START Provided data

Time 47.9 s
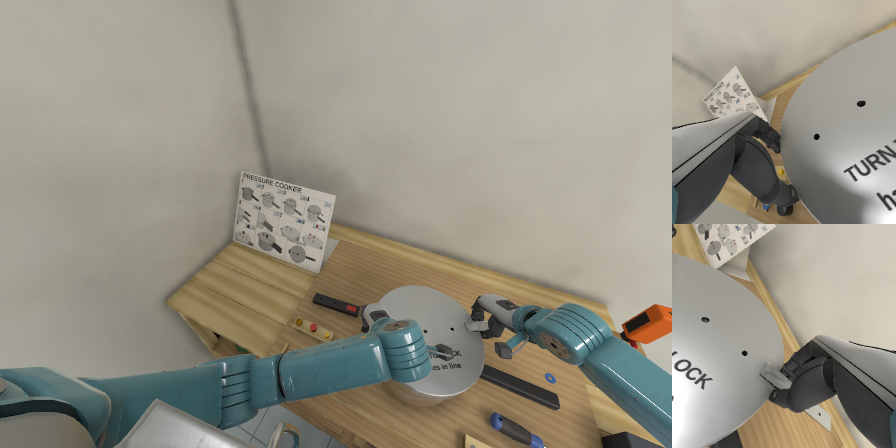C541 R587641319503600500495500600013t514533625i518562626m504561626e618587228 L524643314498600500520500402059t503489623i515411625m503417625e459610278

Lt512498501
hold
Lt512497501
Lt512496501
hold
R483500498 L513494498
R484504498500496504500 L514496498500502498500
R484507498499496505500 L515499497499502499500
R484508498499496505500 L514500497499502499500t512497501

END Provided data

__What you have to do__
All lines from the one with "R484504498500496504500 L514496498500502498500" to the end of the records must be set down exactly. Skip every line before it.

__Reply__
R484504498500496504500 L514496498500502498500
R484507498499496505500 L515499497499502499500
R484508498499496505500 L514500497499502499500t512497501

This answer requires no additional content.